3. Examples of Two-point Methods 

The remainder of this lecture is devoted to the applications of the two-point method in various problems. 

3.1. Example I: Parameter Estimation 

We begin with the simplest example of the Gaussian location model P_\theta = \mathcal{N}(\theta,\sigma^2) for \theta\in{\mathbb R}, and our target is to estimate \theta. Since a natural guess is that local perturbation on \theta makes the model indistinguishable, we choose \theta_1 = 0 and \theta_2 = \delta in the two-point method. Let R^\star be the minimax risk under the squared error loss, Theorem 7 gives 

R^\star \ge \frac{\delta^2}{2}\left(1 - \Phi\left( \frac{|\delta|}{2\sigma}\right)\right),

where \Phi(\cdot) is the CDF of \mathcal{N}(0,1). Maximizing the above lower bound over \delta\in {\mathbb R} gives R^\star\ge 0.332\sigma^2. Compared with R^\star = \sigma^2 derived in Lecture 4, the two-point bound loses a constant multiplicative factor.

Next we consider the bounded mean scenario where |\theta|\le B for a known parameter B in advance. Since the above \delta is chosen to be \Theta(\sigma) in the end, this becomes infeasible if the upper bound B is much smaller than \sigma. Consequently, we can choose \theta_1 = 0 and \theta_2 = \sigma \wedge B, which gives R^\star = \Omega(\sigma^2\wedge B^2). This lower bound is also tight, for one of the estimators \hat{\theta} = 0 or \hat{\theta}=X attains it. 

Consider another location model where one observes X_1,\cdots,X_n\sim \mathsf{Unif}(\theta,\theta+1) and aims to estimate \theta\in {\mathbb R}. Again, choosing \theta_1 = 0 and \theta_2 = \delta, the minimax risk R_n^\star is lower bounded by 

R_n^\star \ge \frac{\delta^2}{2} \left(1 - \|P_0^{\otimes n} - P_\delta^{\otimes n} \|_{\text{\rm TV}} \right).

By the triangle inequality, 

\|P_0^{\otimes n} - P_\delta^{\otimes n} \|_{\text{\rm TV}} \le n\|P_0 - P_\delta\|_{\text{\rm TV}} = n\delta.
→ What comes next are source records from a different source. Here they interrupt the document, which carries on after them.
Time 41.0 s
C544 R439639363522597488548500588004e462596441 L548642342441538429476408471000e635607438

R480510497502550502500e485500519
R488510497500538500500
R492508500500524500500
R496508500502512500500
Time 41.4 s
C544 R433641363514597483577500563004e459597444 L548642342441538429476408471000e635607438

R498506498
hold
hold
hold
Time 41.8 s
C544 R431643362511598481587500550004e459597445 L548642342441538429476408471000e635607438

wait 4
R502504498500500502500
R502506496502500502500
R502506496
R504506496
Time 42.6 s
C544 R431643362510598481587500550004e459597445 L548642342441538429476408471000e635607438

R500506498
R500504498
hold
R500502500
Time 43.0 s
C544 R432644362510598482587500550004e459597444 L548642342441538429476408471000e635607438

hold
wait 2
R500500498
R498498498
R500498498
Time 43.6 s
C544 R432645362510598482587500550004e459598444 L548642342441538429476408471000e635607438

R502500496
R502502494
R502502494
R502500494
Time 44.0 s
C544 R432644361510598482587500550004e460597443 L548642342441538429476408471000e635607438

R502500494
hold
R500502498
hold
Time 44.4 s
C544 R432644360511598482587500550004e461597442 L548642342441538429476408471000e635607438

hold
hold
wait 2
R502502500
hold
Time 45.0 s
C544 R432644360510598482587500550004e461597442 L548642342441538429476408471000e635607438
Hence, choosing \delta = 1/(2n) gives R_n^\star \ge 1/(16n^2). The rate \Theta(n^{-2}) is also tight for the minimax risk, for the estimator \hat{\theta} = \min_i X_i attains the rate. 

Remark 3 The uniform location model is not QMD (see Lecture 4), thus it makes sense to have the correct minimax rate different from \Theta(n^{-1}). Moreover, the inequality \|P_0^{\otimes n} - P_\delta^{\otimes n} \|_{\text{\rm TV}} \le n\|P_0 - P_\delta\|_{\text{\rm TV}} may not be tight for other models. 
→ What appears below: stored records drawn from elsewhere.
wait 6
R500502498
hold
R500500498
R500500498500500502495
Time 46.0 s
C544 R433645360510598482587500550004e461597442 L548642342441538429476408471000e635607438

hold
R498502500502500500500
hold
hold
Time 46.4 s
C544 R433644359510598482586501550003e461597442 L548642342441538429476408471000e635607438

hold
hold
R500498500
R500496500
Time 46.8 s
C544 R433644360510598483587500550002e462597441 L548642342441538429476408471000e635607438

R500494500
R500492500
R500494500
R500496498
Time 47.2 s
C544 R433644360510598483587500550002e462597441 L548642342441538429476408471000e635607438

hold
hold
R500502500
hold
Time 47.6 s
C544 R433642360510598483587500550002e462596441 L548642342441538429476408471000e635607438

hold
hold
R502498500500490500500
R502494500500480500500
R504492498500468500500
3.2. Example II: Functional Estimation 

Recall the discrete entropy estimation problem, where we observe n samples X_1,\cdots,X_n from a discrete distribution P=(p_1,\cdots,p_k), and the target is to estimate the Shannon entropy H(P) = \sum_{i=1}^k -p_i\log p_i. In Lecture 4 we proved an asymptotic minimax lower bound (\log k)^2/n for the mean squared error, and here we show that the same bound holds non-asymptotically (even when k grows with n). 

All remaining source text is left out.